Le Bhoutan, petit royaume himalayen pris en étau entre les géants indiens et chinois, qui vient d’élire son nouveau Premier ministre. Tshering Tobgay déjà chef de gouvernement entre 2013 et 2018, et son parti libéral le PDP (parti démocratique populaire) sont sortis vainqueurs des législatives de mardi dernier, après avoir remporté 30 des 47 sièges au Parlement. L’occasion de nous pencher sur le « Bonheur National Brut » qui vaut au Bhoutan une renommée mondiale.

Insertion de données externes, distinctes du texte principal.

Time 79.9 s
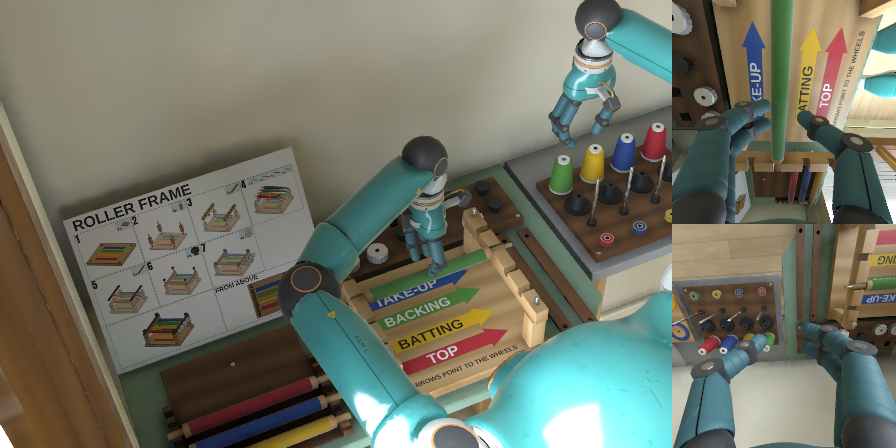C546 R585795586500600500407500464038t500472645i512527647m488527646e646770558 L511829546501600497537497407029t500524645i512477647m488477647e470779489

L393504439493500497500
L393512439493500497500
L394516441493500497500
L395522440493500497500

On connaissait le Produit Intérieur Brut, le PIB habituellement utilisé pour calculer la richesse d’un pays. Eh bien, le Bhoutan a inventé son propre indice, Bonheur National Brut, qui prend en compte le bonheur et le bien-être de la population. Ce concept, lancé par le roi Jigme en 1972, mais véritablement appliqué depuis 2008, repose sur quatre piliers : une économie réfléchie, la préservation de la culture, la sauvegarde de l’environnement et une bonne gouvernance. L’indicateur a fait des émules, surtout dans des organisations internationales comme l’OCDE qui a rajouté d’autres thématiques – éducation, santé, emploi - pour établir un classement de pays où il fait bon vivre, ou l’ONU qui publie également chaque année un rapport mondial sur le bonheur.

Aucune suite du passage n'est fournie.